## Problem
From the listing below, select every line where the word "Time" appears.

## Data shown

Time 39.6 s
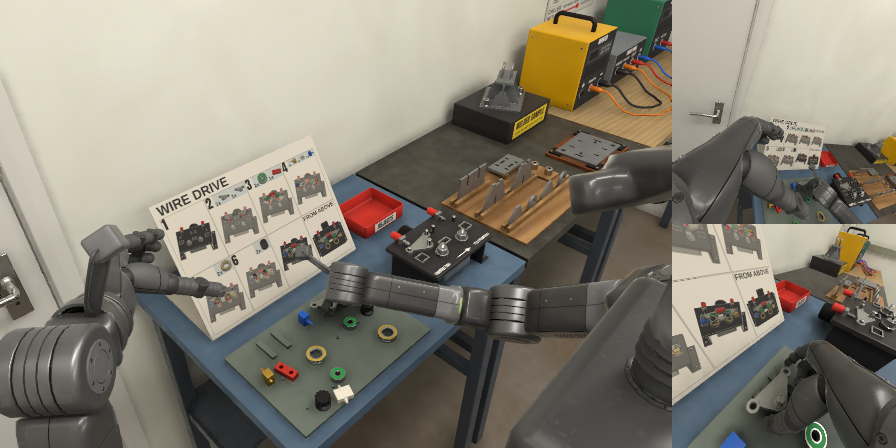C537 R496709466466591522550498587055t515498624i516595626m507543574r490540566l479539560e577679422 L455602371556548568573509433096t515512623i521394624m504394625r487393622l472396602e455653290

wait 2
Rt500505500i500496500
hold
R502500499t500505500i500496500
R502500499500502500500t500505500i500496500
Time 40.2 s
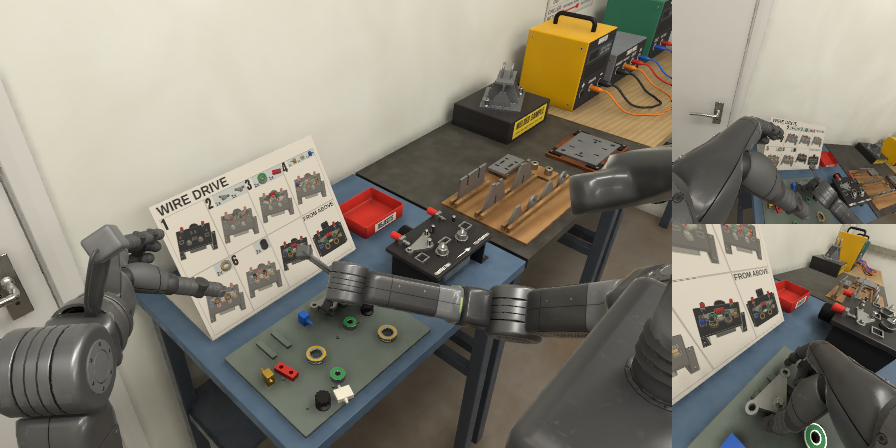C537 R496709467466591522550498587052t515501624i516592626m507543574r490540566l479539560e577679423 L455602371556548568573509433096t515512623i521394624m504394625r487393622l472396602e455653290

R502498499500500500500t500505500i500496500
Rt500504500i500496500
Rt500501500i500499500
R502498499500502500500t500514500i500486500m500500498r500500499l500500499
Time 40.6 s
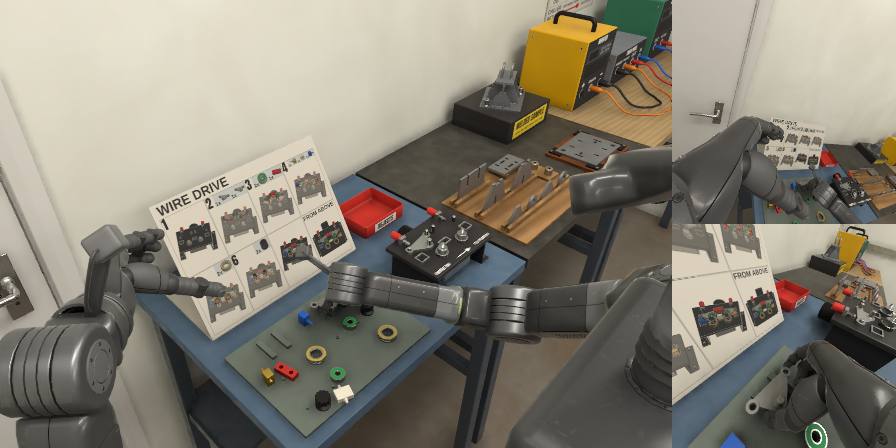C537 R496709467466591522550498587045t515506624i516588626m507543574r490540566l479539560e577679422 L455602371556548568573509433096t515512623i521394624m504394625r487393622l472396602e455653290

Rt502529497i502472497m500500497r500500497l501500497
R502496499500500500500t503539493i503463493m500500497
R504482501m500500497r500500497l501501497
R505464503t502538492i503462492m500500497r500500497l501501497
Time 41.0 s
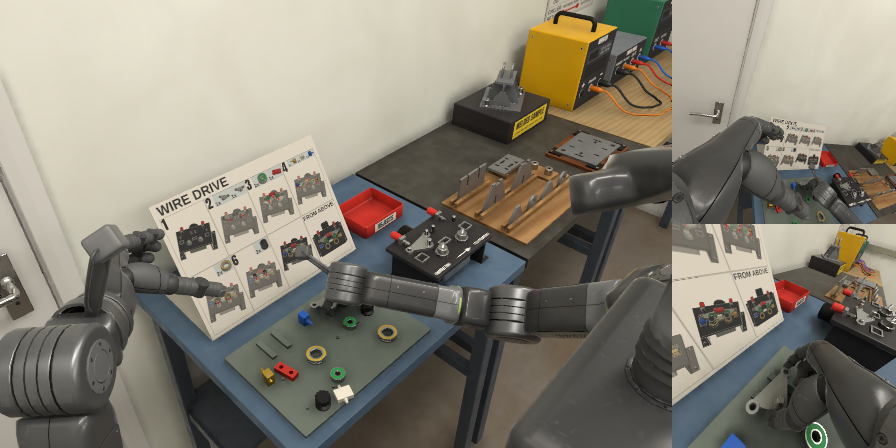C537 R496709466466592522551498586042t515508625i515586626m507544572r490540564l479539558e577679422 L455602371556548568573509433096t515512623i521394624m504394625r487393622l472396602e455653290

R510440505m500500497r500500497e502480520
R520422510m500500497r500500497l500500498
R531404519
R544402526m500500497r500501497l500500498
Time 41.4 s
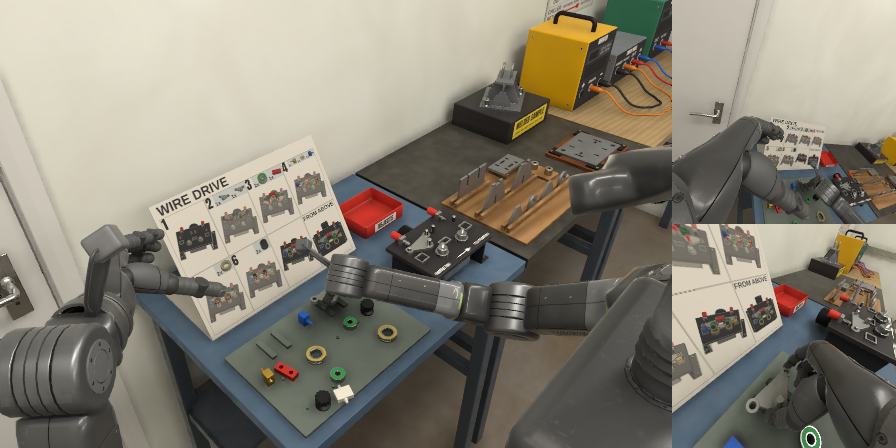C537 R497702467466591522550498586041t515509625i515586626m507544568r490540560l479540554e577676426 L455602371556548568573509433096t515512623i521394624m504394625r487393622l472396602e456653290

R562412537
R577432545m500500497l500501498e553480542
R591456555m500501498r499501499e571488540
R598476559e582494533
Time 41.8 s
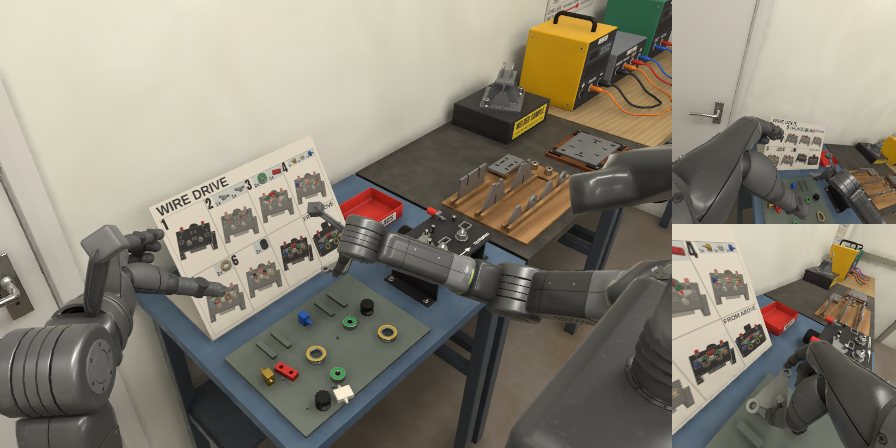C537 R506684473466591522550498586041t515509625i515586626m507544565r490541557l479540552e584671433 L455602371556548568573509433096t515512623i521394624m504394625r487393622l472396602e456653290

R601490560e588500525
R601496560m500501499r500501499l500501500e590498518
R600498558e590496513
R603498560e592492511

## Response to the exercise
Time 39.6 s
Time 40.2 s
Time 40.6 s
Time 41.0 s
Time 41.4 s
Time 41.8 s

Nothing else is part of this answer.